Prevention of fatal hepatic complication in schistosomiasis by inhibition of CETP

  • Schistosoma japonicum, once endemic all the East Asia, remains as a serious public health problem in certain regions. Ectopic egg embryonation in the liver causes granulomatosis and eventually fatal cirrhosis, so that prevention of this process is one of the keys to reduce its mortality. The embryonation requires cholesteryl ester from HDL of the host blood for egg yolk formation, and this reaction is impaired from the abnormal large HDL in genetic cholesteryl ester transfer protein (CETP) deficiency. When CETP was expressed in mice that otherwise lack this protein, granulomatosis of the liver was shown increased compared to the wild type upon infection of Schistosoma japonicum. The CETP deficiencies accumulated exclusively in East Asia, from Indochina to Siberia, so that Shistosomiasis can be a screening factor for this accumulation.
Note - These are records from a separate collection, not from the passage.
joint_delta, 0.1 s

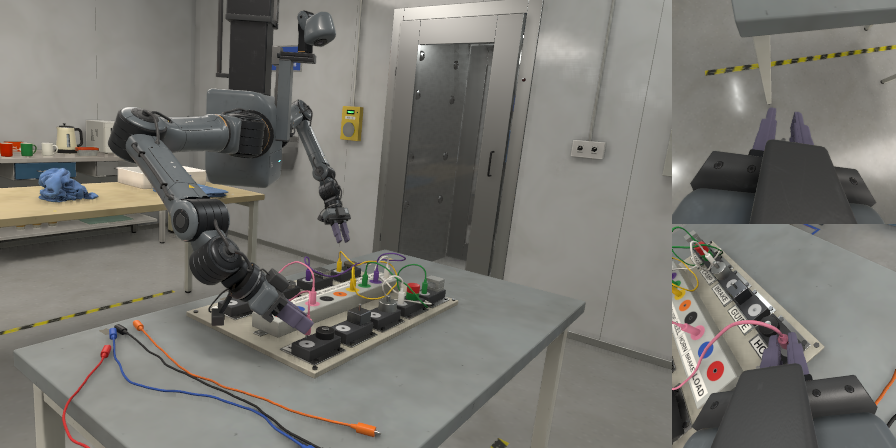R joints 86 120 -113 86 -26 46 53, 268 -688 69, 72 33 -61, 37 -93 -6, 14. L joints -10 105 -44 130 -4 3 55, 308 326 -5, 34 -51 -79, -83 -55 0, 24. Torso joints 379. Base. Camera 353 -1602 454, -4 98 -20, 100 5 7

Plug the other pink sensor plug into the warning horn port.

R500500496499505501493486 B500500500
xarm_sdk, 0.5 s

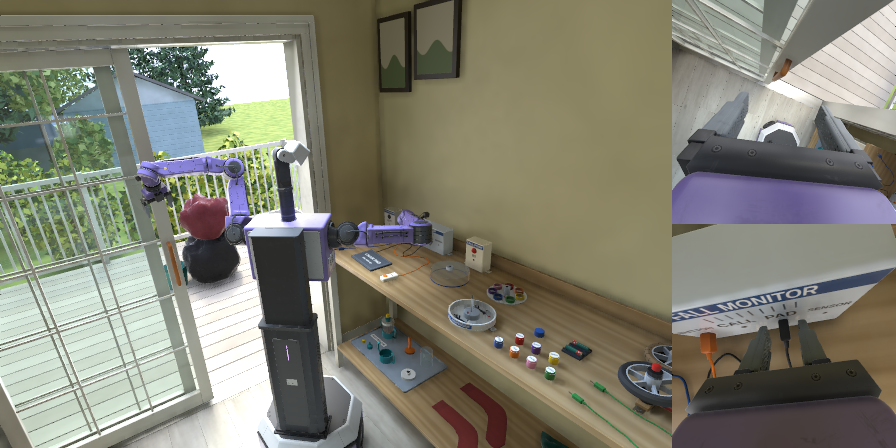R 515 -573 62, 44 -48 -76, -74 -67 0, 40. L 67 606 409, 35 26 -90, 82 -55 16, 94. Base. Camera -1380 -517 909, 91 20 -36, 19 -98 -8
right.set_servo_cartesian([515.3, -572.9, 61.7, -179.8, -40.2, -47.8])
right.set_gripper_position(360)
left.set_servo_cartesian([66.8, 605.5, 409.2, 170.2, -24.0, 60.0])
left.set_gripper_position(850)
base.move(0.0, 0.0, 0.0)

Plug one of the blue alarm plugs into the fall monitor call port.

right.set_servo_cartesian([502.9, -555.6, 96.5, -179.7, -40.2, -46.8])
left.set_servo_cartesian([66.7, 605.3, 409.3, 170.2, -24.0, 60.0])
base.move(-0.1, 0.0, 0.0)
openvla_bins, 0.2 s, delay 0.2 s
CD36 related protein (CD36RP) was identified as a protein for this reaction, cloned from the cDNA library of Schistosoma japonicum with 1880-bp encoding 506 amino acids. The antibody against the extracellular loop of CD36RP inhibited cholesteryl ester uptake from HDL and suppressed egg embryonation in culture. Therefore, inhibition of CETP is a potential approach to prevent liver granulomatosis and thereby fatal liver cirrhosis in the infection of Schistosoma japonicum.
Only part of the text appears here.